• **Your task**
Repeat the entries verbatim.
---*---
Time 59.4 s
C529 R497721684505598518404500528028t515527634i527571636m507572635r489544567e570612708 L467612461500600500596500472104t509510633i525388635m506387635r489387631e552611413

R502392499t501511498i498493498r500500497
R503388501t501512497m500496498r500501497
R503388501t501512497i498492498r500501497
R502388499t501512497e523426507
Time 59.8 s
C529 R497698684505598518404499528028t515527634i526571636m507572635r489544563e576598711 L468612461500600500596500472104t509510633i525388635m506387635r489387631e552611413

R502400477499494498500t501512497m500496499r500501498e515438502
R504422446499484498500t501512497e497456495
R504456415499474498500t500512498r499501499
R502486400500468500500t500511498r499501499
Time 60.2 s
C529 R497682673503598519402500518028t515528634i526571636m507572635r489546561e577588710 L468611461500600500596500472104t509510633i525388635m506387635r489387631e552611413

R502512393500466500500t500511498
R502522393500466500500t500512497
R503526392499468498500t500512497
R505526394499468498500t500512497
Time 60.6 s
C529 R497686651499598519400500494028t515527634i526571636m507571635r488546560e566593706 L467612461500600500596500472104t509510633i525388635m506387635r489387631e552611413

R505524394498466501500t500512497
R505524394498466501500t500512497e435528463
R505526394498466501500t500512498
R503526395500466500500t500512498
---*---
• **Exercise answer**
Time 59.4 s
C529 R497721684505598518404500528028t515527634i527571636m507572635r489544567e570612708 L467612461500600500596500472104t509510633i525388635m506387635r489387631e552611413

R502392499t501511498i498493498r500500497
R503388501t501512497m500496498r500501497
R503388501t501512497i498492498r500501497
R502388499t501512497e523426507
Time 59.8 s
C529 R497698684505598518404499528028t515527634i526571636m507572635r489544563e576598711 L468612461500600500596500472104t509510633i525388635m506387635r489387631e552611413

R502400477499494498500t501512497m500496499r500501498e515438502
R504422446499484498500t501512497e497456495
R504456415499474498500t500512498r499501499
R502486400500468500500t500511498r499501499
Time 60.2 s
C529 R497682673503598519402500518028t515528634i526571636m507572635r489546561e577588710 L468611461500600500596500472104t509510633i525388635m506387635r489387631e552611413

R502512393500466500500t500511498
R502522393500466500500t500512497
R503526392499468498500t500512497
R505526394499468498500t500512497
Time 60.6 s
C529 R497686651499598519400500494028t515527634i526571636m507571635r488546560e566593706 L467612461500600500596500472104t509510633i525388635m506387635r489387631e552611413

R505524394498466501500t500512497
R505524394498466501500t500512497e435528463
R505526394498466501500t500512498
R503526395500466500500t500512498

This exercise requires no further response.